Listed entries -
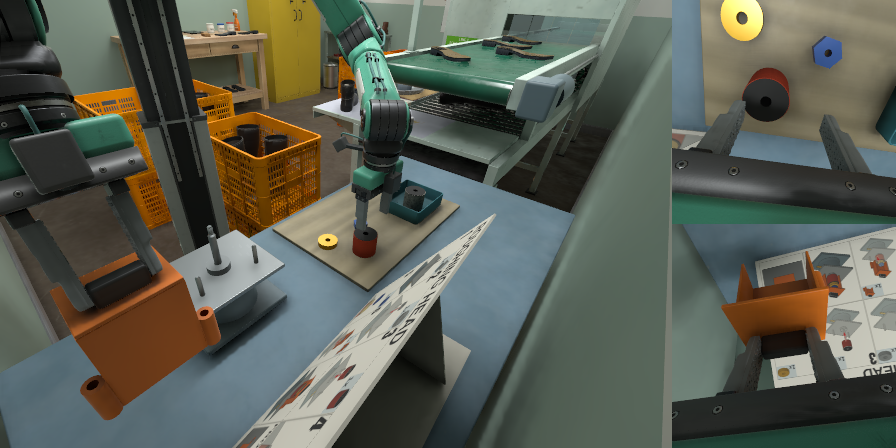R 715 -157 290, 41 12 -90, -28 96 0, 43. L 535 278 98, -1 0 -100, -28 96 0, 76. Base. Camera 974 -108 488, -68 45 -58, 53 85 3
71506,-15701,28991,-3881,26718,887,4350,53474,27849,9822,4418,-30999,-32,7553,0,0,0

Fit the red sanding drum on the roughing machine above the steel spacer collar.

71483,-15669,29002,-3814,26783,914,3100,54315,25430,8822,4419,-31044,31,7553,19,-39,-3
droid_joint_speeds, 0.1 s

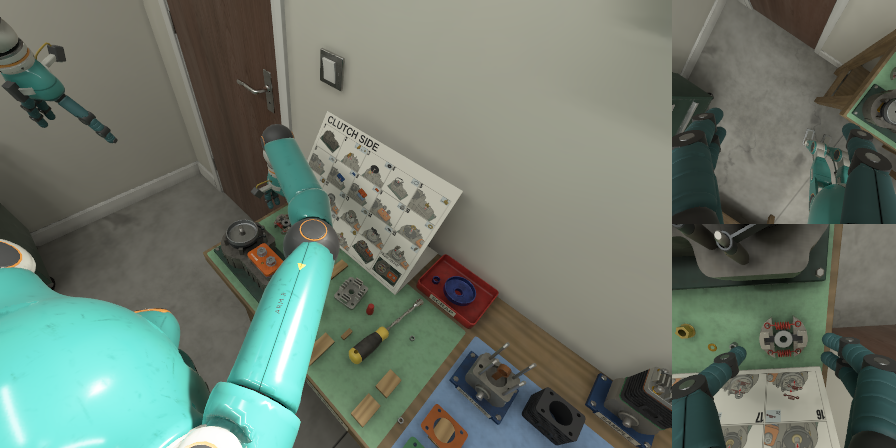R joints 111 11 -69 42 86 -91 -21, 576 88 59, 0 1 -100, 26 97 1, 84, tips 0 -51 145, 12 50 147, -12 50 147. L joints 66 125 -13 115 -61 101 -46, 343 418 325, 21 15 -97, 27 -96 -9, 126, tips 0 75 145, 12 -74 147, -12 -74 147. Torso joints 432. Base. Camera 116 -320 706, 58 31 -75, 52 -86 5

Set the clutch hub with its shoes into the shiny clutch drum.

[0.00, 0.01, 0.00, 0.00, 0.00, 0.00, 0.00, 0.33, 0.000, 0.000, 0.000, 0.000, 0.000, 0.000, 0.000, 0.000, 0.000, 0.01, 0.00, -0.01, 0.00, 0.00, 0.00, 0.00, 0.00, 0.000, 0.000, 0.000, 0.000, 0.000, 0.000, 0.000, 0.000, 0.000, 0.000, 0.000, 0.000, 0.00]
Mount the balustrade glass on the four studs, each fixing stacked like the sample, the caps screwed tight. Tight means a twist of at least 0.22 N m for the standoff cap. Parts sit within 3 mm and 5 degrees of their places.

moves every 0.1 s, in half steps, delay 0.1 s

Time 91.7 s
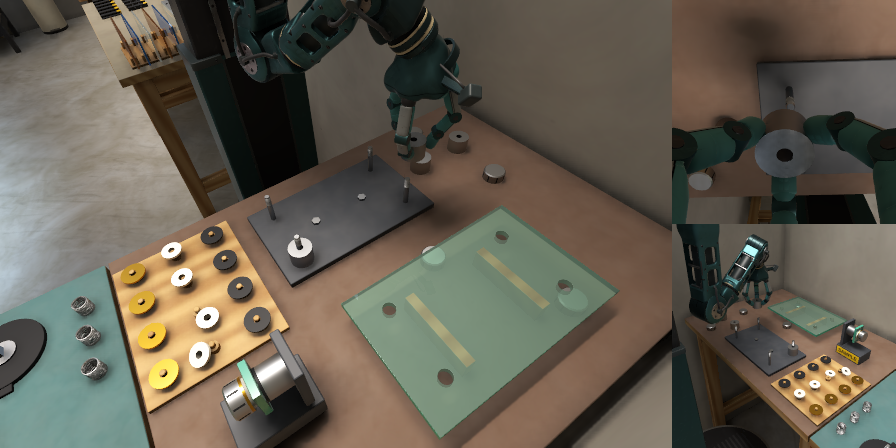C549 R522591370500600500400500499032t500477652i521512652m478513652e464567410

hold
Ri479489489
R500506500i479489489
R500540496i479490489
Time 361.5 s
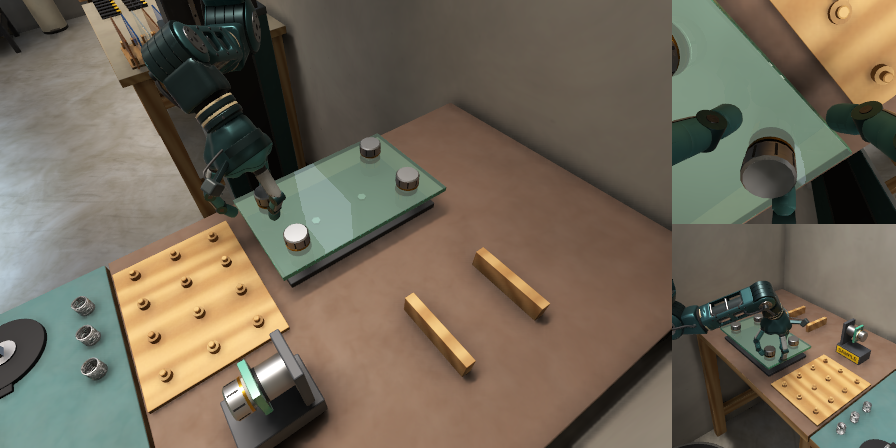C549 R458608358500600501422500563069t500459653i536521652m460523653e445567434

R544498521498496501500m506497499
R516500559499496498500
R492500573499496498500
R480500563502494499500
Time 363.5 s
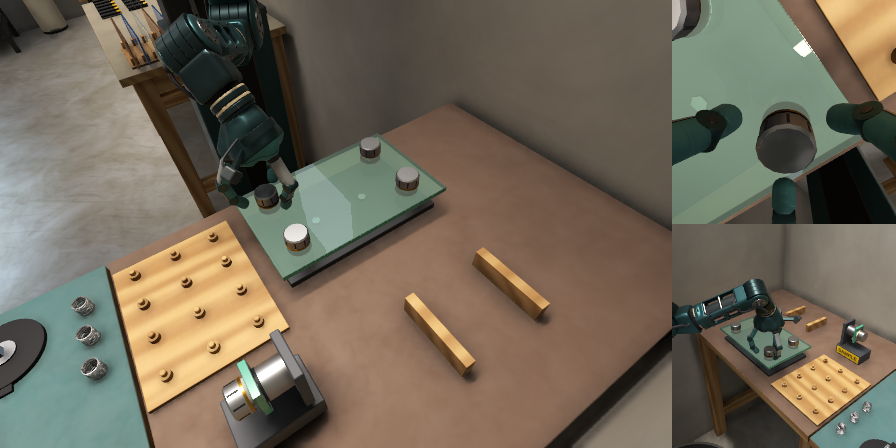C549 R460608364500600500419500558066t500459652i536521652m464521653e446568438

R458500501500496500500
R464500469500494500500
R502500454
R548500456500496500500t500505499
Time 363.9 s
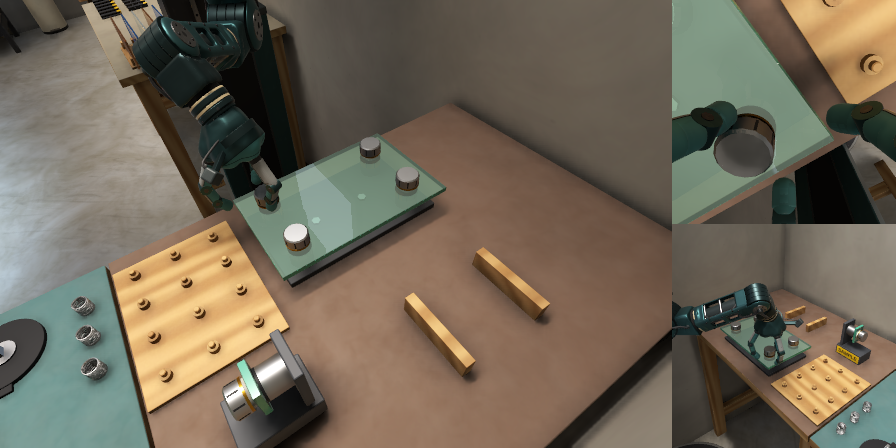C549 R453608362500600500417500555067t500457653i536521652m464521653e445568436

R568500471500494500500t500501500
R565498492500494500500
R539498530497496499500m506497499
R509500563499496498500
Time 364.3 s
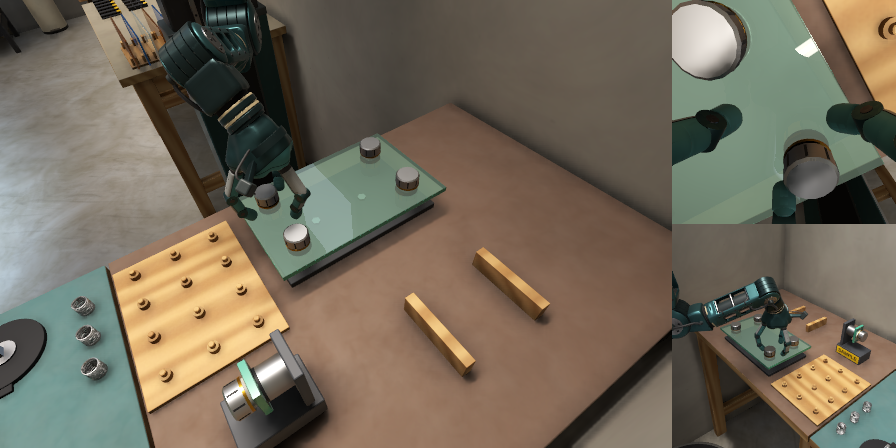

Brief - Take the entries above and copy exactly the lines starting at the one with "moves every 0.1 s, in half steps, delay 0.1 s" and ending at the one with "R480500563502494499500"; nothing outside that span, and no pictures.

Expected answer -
moves every 0.1 s, in half steps, delay 0.1 s

Time 91.7 s
C549 R522591370500600500400500499032t500477652i521512652m478513652e464567410

hold
Ri479489489
R500506500i479489489
R500540496i479490489
Time 361.5 s
C549 R458608358500600501422500563069t500459653i536521652m460523653e445567434

R544498521498496501500m506497499
R516500559499496498500
R492500573499496498500
R480500563502494499500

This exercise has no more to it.